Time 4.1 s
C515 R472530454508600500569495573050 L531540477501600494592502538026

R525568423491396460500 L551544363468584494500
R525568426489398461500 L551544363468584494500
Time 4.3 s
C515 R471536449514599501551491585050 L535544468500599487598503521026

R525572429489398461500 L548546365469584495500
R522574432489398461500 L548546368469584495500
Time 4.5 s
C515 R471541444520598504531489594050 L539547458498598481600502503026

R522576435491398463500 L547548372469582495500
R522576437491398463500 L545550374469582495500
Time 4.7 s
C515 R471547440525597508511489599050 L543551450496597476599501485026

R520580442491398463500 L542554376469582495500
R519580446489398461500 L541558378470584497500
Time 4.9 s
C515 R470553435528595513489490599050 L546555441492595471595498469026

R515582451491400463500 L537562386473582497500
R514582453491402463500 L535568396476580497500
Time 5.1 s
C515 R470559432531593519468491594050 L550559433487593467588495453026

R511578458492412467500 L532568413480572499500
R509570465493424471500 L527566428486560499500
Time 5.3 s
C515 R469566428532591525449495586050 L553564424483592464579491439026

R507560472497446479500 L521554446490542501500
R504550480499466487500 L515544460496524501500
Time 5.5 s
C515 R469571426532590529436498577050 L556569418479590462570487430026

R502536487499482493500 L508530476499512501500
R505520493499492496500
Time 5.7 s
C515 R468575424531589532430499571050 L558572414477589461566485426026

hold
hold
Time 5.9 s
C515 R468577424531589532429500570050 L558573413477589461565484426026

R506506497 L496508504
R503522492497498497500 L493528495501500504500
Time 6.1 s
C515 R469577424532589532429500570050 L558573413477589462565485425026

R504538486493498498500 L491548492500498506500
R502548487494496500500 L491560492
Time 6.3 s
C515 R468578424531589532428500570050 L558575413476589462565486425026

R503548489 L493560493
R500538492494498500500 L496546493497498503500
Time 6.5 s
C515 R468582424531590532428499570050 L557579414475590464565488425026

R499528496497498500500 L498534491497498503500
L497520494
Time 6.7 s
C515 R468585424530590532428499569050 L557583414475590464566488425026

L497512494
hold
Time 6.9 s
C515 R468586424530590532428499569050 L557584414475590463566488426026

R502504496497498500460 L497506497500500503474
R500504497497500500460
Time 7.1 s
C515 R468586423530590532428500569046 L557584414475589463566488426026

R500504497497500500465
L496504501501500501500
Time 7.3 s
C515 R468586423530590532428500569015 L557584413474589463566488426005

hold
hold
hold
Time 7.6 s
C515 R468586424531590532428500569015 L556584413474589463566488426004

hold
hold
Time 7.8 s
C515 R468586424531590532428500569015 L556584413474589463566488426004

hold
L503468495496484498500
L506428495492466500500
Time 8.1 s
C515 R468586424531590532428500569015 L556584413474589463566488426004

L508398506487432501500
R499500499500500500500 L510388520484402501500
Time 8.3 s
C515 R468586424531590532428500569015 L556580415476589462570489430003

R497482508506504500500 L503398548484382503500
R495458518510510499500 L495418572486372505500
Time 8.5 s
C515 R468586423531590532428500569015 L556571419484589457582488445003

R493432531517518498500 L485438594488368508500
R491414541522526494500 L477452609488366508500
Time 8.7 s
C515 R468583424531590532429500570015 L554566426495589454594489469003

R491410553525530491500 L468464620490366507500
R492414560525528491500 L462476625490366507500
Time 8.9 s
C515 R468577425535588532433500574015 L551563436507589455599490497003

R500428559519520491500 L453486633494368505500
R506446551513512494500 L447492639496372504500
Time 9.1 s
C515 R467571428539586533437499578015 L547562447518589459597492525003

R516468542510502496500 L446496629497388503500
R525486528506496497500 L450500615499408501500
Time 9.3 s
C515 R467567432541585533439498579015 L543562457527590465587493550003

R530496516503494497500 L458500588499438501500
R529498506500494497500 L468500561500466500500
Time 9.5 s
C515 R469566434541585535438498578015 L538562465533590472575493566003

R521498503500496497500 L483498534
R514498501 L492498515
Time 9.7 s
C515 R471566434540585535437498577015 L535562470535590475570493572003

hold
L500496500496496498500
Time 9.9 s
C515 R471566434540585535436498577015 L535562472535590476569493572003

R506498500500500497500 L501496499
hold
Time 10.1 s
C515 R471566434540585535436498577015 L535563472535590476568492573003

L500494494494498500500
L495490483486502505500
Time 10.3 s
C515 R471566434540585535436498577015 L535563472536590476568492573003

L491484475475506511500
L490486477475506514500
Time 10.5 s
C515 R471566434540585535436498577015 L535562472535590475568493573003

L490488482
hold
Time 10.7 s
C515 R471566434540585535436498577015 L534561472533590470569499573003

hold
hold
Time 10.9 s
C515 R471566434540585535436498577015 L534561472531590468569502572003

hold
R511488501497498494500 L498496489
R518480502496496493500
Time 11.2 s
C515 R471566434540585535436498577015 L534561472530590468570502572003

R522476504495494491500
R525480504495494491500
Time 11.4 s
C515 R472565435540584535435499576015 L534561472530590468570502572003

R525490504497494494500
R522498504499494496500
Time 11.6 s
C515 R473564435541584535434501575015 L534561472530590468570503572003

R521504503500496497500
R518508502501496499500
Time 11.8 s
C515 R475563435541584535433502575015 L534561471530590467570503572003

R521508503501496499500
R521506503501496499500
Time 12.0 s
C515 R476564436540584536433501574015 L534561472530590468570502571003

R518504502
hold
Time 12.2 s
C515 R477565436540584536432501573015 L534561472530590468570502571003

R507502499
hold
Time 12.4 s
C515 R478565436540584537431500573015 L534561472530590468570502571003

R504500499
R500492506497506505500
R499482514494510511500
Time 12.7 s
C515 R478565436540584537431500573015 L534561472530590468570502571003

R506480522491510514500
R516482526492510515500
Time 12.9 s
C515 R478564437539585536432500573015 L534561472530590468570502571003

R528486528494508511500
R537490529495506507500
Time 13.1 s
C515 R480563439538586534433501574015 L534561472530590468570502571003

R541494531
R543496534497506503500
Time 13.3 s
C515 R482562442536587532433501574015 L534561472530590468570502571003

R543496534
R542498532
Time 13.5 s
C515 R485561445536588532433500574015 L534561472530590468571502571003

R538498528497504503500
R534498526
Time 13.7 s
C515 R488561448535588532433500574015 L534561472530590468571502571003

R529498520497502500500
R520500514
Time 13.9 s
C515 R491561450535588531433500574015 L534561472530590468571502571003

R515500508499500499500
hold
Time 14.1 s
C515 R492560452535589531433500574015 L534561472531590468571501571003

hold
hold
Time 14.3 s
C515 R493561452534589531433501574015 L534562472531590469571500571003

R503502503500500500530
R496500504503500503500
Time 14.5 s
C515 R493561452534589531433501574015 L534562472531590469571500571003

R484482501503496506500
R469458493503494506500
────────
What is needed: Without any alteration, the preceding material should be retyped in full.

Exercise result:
Time 4.1 s
C515 R472530454508600500569495573050 L531540477501600494592502538026

R525568423491396460500 L551544363468584494500
R525568426489398461500 L551544363468584494500
Time 4.3 s
C515 R471536449514599501551491585050 L535544468500599487598503521026

R525572429489398461500 L548546365469584495500
R522574432489398461500 L548546368469584495500
Time 4.5 s
C515 R471541444520598504531489594050 L539547458498598481600502503026

R522576435491398463500 L547548372469582495500
R522576437491398463500 L545550374469582495500
Time 4.7 s
C515 R471547440525597508511489599050 L543551450496597476599501485026

R520580442491398463500 L542554376469582495500
R519580446489398461500 L541558378470584497500
Time 4.9 s
C515 R470553435528595513489490599050 L546555441492595471595498469026

R515582451491400463500 L537562386473582497500
R514582453491402463500 L535568396476580497500
Time 5.1 s
C515 R470559432531593519468491594050 L550559433487593467588495453026

R511578458492412467500 L532568413480572499500
R509570465493424471500 L527566428486560499500
Time 5.3 s
C515 R469566428532591525449495586050 L553564424483592464579491439026

R507560472497446479500 L521554446490542501500
R504550480499466487500 L515544460496524501500
Time 5.5 s
C515 R469571426532590529436498577050 L556569418479590462570487430026

R502536487499482493500 L508530476499512501500
R505520493499492496500
Time 5.7 s
C515 R468575424531589532430499571050 L558572414477589461566485426026

hold
hold
Time 5.9 s
C515 R468577424531589532429500570050 L558573413477589461565484426026

R506506497 L496508504
R503522492497498497500 L493528495501500504500
Time 6.1 s
C515 R469577424532589532429500570050 L558573413477589462565485425026

R504538486493498498500 L491548492500498506500
R502548487494496500500 L491560492
Time 6.3 s
C515 R468578424531589532428500570050 L558575413476589462565486425026

R503548489 L493560493
R500538492494498500500 L496546493497498503500
Time 6.5 s
C515 R468582424531590532428499570050 L557579414475590464565488425026

R499528496497498500500 L498534491497498503500
L497520494
Time 6.7 s
C515 R468585424530590532428499569050 L557583414475590464566488425026

L497512494
hold
Time 6.9 s
C515 R468586424530590532428499569050 L557584414475590463566488426026

R502504496497498500460 L497506497500500503474
R500504497497500500460
Time 7.1 s
C515 R468586423530590532428500569046 L557584414475589463566488426026

R500504497497500500465
L496504501501500501500
Time 7.3 s
C515 R468586423530590532428500569015 L557584413474589463566488426005

hold
hold
hold
Time 7.6 s
C515 R468586424531590532428500569015 L556584413474589463566488426004

hold
hold
Time 7.8 s
C515 R468586424531590532428500569015 L556584413474589463566488426004

hold
L503468495496484498500
L506428495492466500500
Time 8.1 s
C515 R468586424531590532428500569015 L556584413474589463566488426004

L508398506487432501500
R499500499500500500500 L510388520484402501500
Time 8.3 s
C515 R468586424531590532428500569015 L556580415476589462570489430003

R497482508506504500500 L503398548484382503500
R495458518510510499500 L495418572486372505500
Time 8.5 s
C515 R468586423531590532428500569015 L556571419484589457582488445003

R493432531517518498500 L485438594488368508500
R491414541522526494500 L477452609488366508500
Time 8.7 s
C515 R468583424531590532429500570015 L554566426495589454594489469003

R491410553525530491500 L468464620490366507500
R492414560525528491500 L462476625490366507500
Time 8.9 s
C515 R468577425535588532433500574015 L551563436507589455599490497003

R500428559519520491500 L453486633494368505500
R506446551513512494500 L447492639496372504500
Time 9.1 s
C515 R467571428539586533437499578015 L547562447518589459597492525003

R516468542510502496500 L446496629497388503500
R525486528506496497500 L450500615499408501500
Time 9.3 s
C515 R467567432541585533439498579015 L543562457527590465587493550003

R530496516503494497500 L458500588499438501500
R529498506500494497500 L468500561500466500500
Time 9.5 s
C515 R469566434541585535438498578015 L538562465533590472575493566003

R521498503500496497500 L483498534
R514498501 L492498515
Time 9.7 s
C515 R471566434540585535437498577015 L535562470535590475570493572003

hold
L500496500496496498500
Time 9.9 s
C515 R471566434540585535436498577015 L535562472535590476569493572003

R506498500500500497500 L501496499
hold
Time 10.1 s
C515 R471566434540585535436498577015 L535563472535590476568492573003

L500494494494498500500
L495490483486502505500
Time 10.3 s
C515 R471566434540585535436498577015 L535563472536590476568492573003

L491484475475506511500
L490486477475506514500
Time 10.5 s
C515 R471566434540585535436498577015 L535562472535590475568493573003

L490488482
hold
Time 10.7 s
C515 R471566434540585535436498577015 L534561472533590470569499573003

hold
hold
Time 10.9 s
C515 R471566434540585535436498577015 L534561472531590468569502572003

hold
R511488501497498494500 L498496489
R518480502496496493500
Time 11.2 s
C515 R471566434540585535436498577015 L534561472530590468570502572003

R522476504495494491500
R525480504495494491500
Time 11.4 s
C515 R472565435540584535435499576015 L534561472530590468570502572003

R525490504497494494500
R522498504499494496500
Time 11.6 s
C515 R473564435541584535434501575015 L534561472530590468570503572003

R521504503500496497500
R518508502501496499500
Time 11.8 s
C515 R475563435541584535433502575015 L534561471530590467570503572003

R521508503501496499500
R521506503501496499500
Time 12.0 s
C515 R476564436540584536433501574015 L534561472530590468570502571003

R518504502
hold
Time 12.2 s
C515 R477565436540584536432501573015 L534561472530590468570502571003

R507502499
hold
Time 12.4 s
C515 R478565436540584537431500573015 L534561472530590468570502571003

R504500499
R500492506497506505500
R499482514494510511500
Time 12.7 s
C515 R478565436540584537431500573015 L534561472530590468570502571003

R506480522491510514500
R516482526492510515500
Time 12.9 s
C515 R478564437539585536432500573015 L534561472530590468570502571003

R528486528494508511500
R537490529495506507500
Time 13.1 s
C515 R480563439538586534433501574015 L534561472530590468570502571003

R541494531
R543496534497506503500
Time 13.3 s
C515 R482562442536587532433501574015 L534561472530590468570502571003

R543496534
R542498532
Time 13.5 s
C515 R485561445536588532433500574015 L534561472530590468571502571003

R538498528497504503500
R534498526
Time 13.7 s
C515 R488561448535588532433500574015 L534561472530590468571502571003

R529498520497502500500
R520500514
Time 13.9 s
C515 R491561450535588531433500574015 L534561472530590468571502571003

R515500508499500499500
hold
Time 14.1 s
C515 R492560452535589531433500574015 L534561472531590468571501571003

hold
hold
Time 14.3 s
C515 R493561452534589531433501574015 L534562472531590469571500571003

R503502503500500500530
R496500504503500503500
Time 14.5 s
C515 R493561452534589531433501574015 L534562472531590469571500571003

R484482501503496506500
R469458493503494506500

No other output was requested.